Les répondantes ont été contactées directement dans le cas d’Amalgame et par la méthode boule de neige, pour la librairie Racines et Tout le Hood en Parle. En effet, l’accès à l’identité de tous les membres d’Amalgame sur leur plateforme, tout comme à leurs coordonnées Facebook a rendu plus aisée la prise de contact avec les membres. A contrario, le caractère plus diffus du groupe Tout le Hood en Parle, doublé du manque d’information sur ses membres ont conduits à adopter une autre méthode appelée méthode « boule de neige ». Celle-ci consiste à composer son échantillon par étape et permet, à l’aide d’un informateur clé, d’accéder à un réseau plus large d’individus. La première étape a été d’entrer en contact avec une première personne dont la collaboration a permis, par la suite, de rencontrer d’autres membres du réseau. La méthode boule de neige s’est avérée utile dans le cas ce projet pour créer un premier contact, généralement via Facebook, avec des répondantes potentielles. Les réels contacts se sont réalisés cependant lors des activités de groupes observés pour ce projet et au cours desquels le projet a été mentionné. La rencontre a en effet permis à ces jeunes femmes de se sentir plus confiantes à l’égard de la démarche et de ce fait plus ouvertes à y participer.
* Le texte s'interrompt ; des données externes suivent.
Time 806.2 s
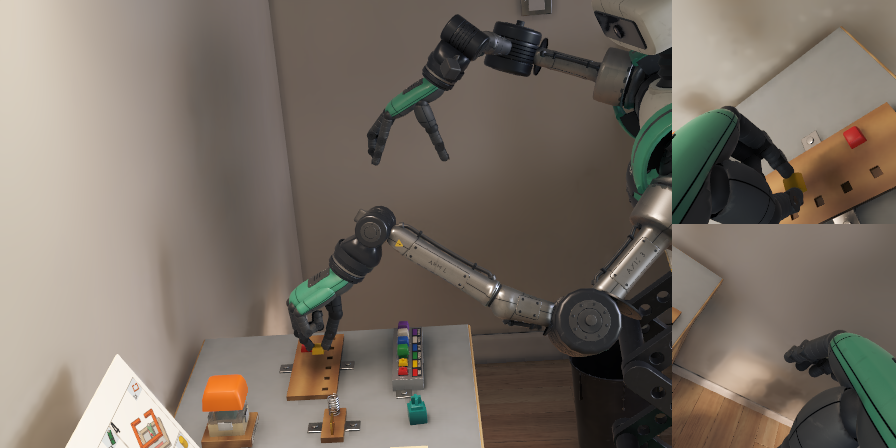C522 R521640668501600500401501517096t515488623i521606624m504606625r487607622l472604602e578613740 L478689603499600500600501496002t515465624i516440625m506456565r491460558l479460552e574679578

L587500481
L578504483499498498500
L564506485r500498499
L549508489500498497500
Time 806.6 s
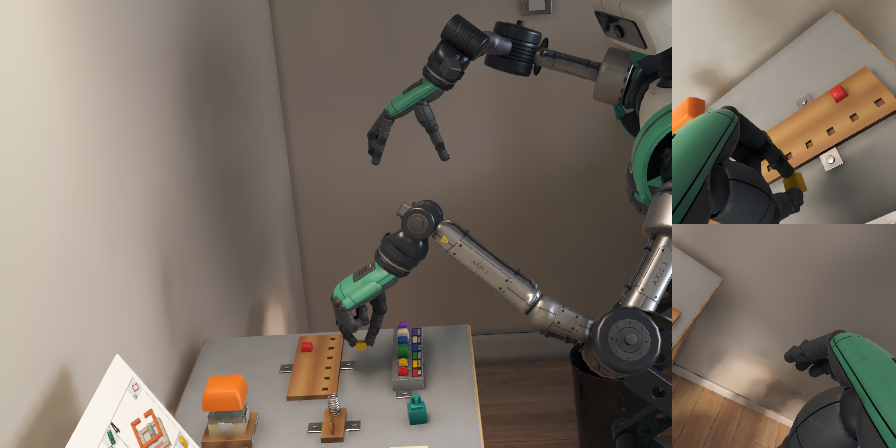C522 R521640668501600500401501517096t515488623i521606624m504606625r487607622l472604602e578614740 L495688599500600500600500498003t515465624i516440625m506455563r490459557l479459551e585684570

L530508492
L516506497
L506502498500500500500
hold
Au total sept entretiens auront été conduits avec des jeunes femmes impliquées à différents degrés dans l’un des trois groupes. Certaines personnes rencontrées étaient impliquées dans plus d’un groupe. Les entretiens individuels ont duré entre 2h30 et 4h et se sont déroulés dans des lieux choisis par les répondantes. La réalisation des entretiens a pris la forme d’une conversation guidée par quelques questions appuyées par une grille thématique réalisée préalablement (voir annexe 1 et 2). Les thèmes de l’engagement et du rapport aux espaces mobilisés ainsi que du choix de créer ou de participer à ce type de plateformes ont été abordés. Les entretiens ont permis d’accéder aux sens que les jeunes femmes accordent à leurs pratiques. Ils ont également permis de mieux comprendre les motivations et les limites qui ont marqué et conditionné leurs pratiques.
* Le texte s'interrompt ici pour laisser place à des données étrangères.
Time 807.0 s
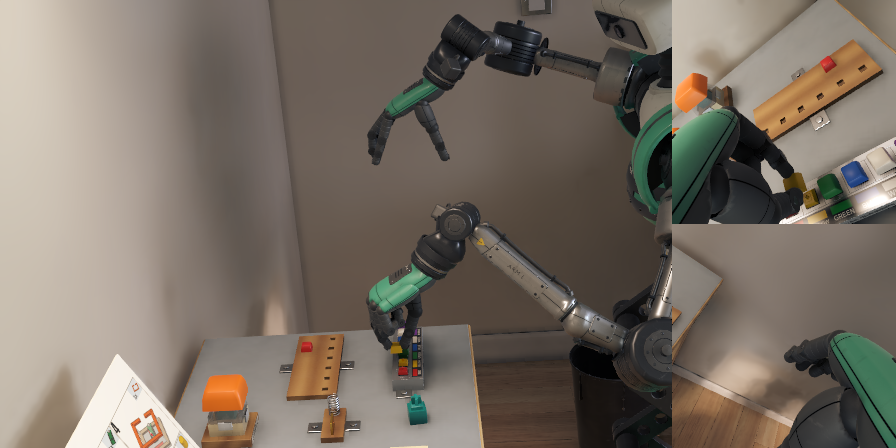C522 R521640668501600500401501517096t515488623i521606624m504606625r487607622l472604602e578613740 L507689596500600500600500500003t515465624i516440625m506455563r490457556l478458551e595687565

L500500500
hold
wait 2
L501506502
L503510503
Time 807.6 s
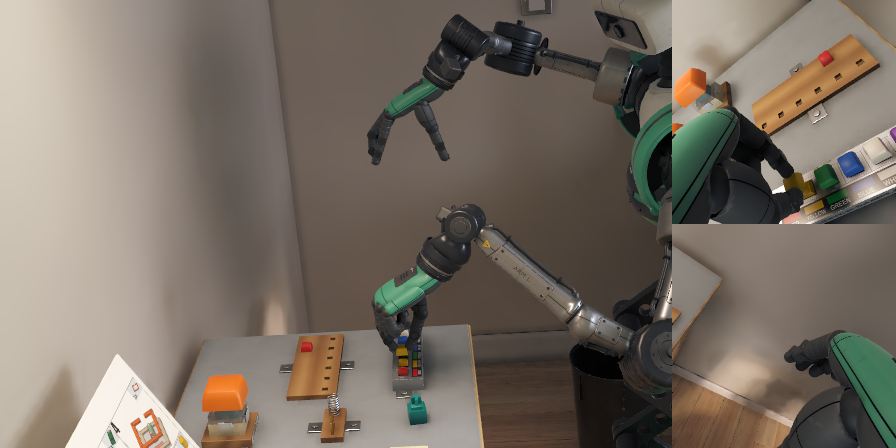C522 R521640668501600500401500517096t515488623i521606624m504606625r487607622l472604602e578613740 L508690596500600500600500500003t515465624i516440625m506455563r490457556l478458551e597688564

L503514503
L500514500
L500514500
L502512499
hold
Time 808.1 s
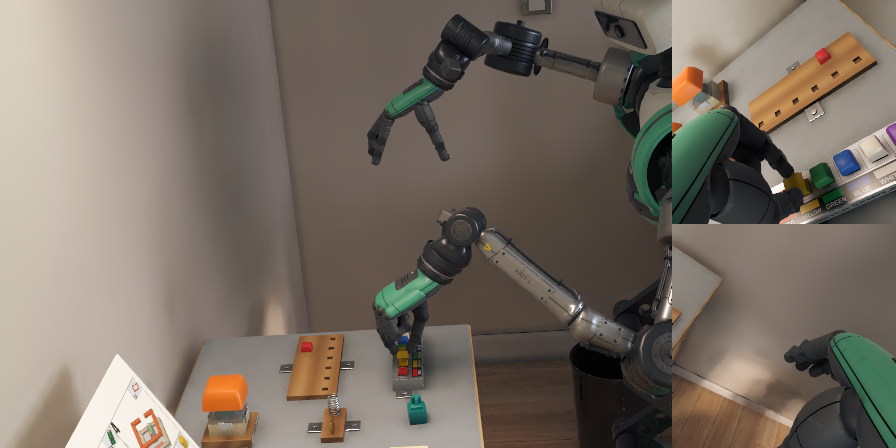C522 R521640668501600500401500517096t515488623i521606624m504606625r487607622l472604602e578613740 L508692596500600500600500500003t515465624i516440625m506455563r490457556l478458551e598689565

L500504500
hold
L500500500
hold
Enfin, seuls quatre des entretiens réalisés ont été utilisés pour l’analyse des résultats, puisque trois des jeunes femmes rencontrées se sont désistées avant la fin de la recherche. Deux de ces répondantes sont des jeunes montréalaises musulmanes portant le voile. L’une immigrante de première génération et l’autre née au Québec. Ces deux jeunes femmes étaient toutes deux non- productrices de contenu sur les plateformes mais des participantes. Leur désistement a été justifié par leur jeune âge et la peur d’être reconnues dans les extraits mobilisés par la recherche. En effet, une clause du formulaire de consentement évoquait les risques de traçabilité — qui ne sont jamais nuls dans une recherche encore moins lorsqu’elle mobilise des réseaux sociaux — encourus par les participantes. Cette clause stipulait la possibilité que les propos cités dans la

recherche permettent de retracer les identités des répondantes (voir annexe 4 et 5). Pour les deux jeunes femmes, le risque encouru était donc trop important, notamment compte tenu du contexte actuel marqué par un regain des hostilités à l’égard des femmes musulmanes portant le voile (Benhadjoudja 2015). La dernière répondante à s’être retirée est une jeune Québécoise d’origine haïtienne. Celle-ci m’a confié s’être désistée en raison de l’émotivité que réveillait pour elle le sujet. Elle n’a pas précisé le contexte de cette émotivité ni les éléments déclencheurs.